A schedule is merely a set of metadata about programmes. It used to be the most important set of metadata for most people (along with the programme title!) as it was the key to not missing the programme. Now that we have catchup services and archives, knowing exactly when a programme will be broadcast or was broadcast may be less significant for finding that programme again, leading some people to claim that schedules are no longer needed. However, there are plenty of people who don’t want to look for specific programmes but want to sit down and be entertained for the evening. For them, schedules remain vital as they outline what is available. Scheduling in this sense is editorial selection, with all the craftsmanship and judgement that implies.

People are fascinated to know what was broadcast on the day they were born, and which programmes went out together, and schedules offer all sorts of socio-political and cultural information, giving snapshots of what were popular topics or contentious issues over time.

Schedule data is less significant in a vast online digital archive, but it is still useful. For example, you might want to find an episode you missed in a long-running series. You probably won’t know that it was episode 12 of 26, but you might remember that the reason you missed it was because you were out celebrating a friend’s birthday, which is a date you know. This may be a lot quicker than reading through the episode descriptions, which are usually too vague to be helpful, as the writers don’t want to give away “spoilers”, such as the final cliffhanger, which is often the part of the episode you remember the best. The programme descriptions are intended to entice you to watch the programme, not help you work out whether or not you have already seen it.

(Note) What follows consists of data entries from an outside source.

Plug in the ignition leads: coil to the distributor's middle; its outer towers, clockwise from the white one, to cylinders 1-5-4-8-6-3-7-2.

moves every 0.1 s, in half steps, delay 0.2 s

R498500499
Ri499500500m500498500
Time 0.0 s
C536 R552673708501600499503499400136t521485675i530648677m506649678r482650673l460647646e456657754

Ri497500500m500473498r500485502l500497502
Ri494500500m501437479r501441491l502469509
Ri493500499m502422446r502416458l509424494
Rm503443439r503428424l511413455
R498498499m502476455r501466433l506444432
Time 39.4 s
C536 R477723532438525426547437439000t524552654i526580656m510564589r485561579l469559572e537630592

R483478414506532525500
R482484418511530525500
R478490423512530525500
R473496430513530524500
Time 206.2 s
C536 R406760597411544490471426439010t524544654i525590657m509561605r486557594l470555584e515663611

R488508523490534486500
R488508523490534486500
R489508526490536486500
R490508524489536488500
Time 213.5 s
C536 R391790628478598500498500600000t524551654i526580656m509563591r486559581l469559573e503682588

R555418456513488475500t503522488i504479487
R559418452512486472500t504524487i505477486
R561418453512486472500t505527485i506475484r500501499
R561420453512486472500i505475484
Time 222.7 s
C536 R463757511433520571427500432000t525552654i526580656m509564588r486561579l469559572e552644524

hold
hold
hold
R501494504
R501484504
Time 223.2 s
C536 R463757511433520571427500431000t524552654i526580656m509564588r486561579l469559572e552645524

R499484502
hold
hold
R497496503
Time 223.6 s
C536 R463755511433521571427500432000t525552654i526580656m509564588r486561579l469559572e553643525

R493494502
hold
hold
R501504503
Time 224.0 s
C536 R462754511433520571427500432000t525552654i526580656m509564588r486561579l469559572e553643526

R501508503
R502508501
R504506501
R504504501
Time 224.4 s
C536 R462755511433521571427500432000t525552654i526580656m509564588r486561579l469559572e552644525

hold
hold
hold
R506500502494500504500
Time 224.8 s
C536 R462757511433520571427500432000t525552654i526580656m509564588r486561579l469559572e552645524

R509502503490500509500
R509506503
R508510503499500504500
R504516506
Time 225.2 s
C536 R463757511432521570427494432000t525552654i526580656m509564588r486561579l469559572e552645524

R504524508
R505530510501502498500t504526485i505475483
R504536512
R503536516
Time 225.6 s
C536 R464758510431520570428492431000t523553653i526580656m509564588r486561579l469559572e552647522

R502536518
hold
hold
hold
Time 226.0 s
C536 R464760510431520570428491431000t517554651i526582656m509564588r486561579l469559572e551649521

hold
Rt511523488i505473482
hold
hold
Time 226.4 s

Don’t ditch the schedule, add to it

What is important to bear in mind is that digital archives can offer schedule data almost effortlessly, but can offer many more metadata streams as well. These metadata streams are in many ways innovative and can lead to fascinating new ways of grouping programmes and promoting content. Rich subject metadata (such as a subject index) becomes an engine by which you can drive all sorts of automatically created content channels. You can group programmes by theme or topic as well as series and genre. So you don’t have to rely on when something was shown, you can use an index to gather together all programmes about fishing, or harpsichords, or the miners’ strike – bringing together documentaries (Heart of the Matter, Panorama), news and current affairs (also Question time, Newsnight, even The Money Programme), as well as plays (The Price of Coal), or even comedies (The Comic Strip Presents.. The Strike).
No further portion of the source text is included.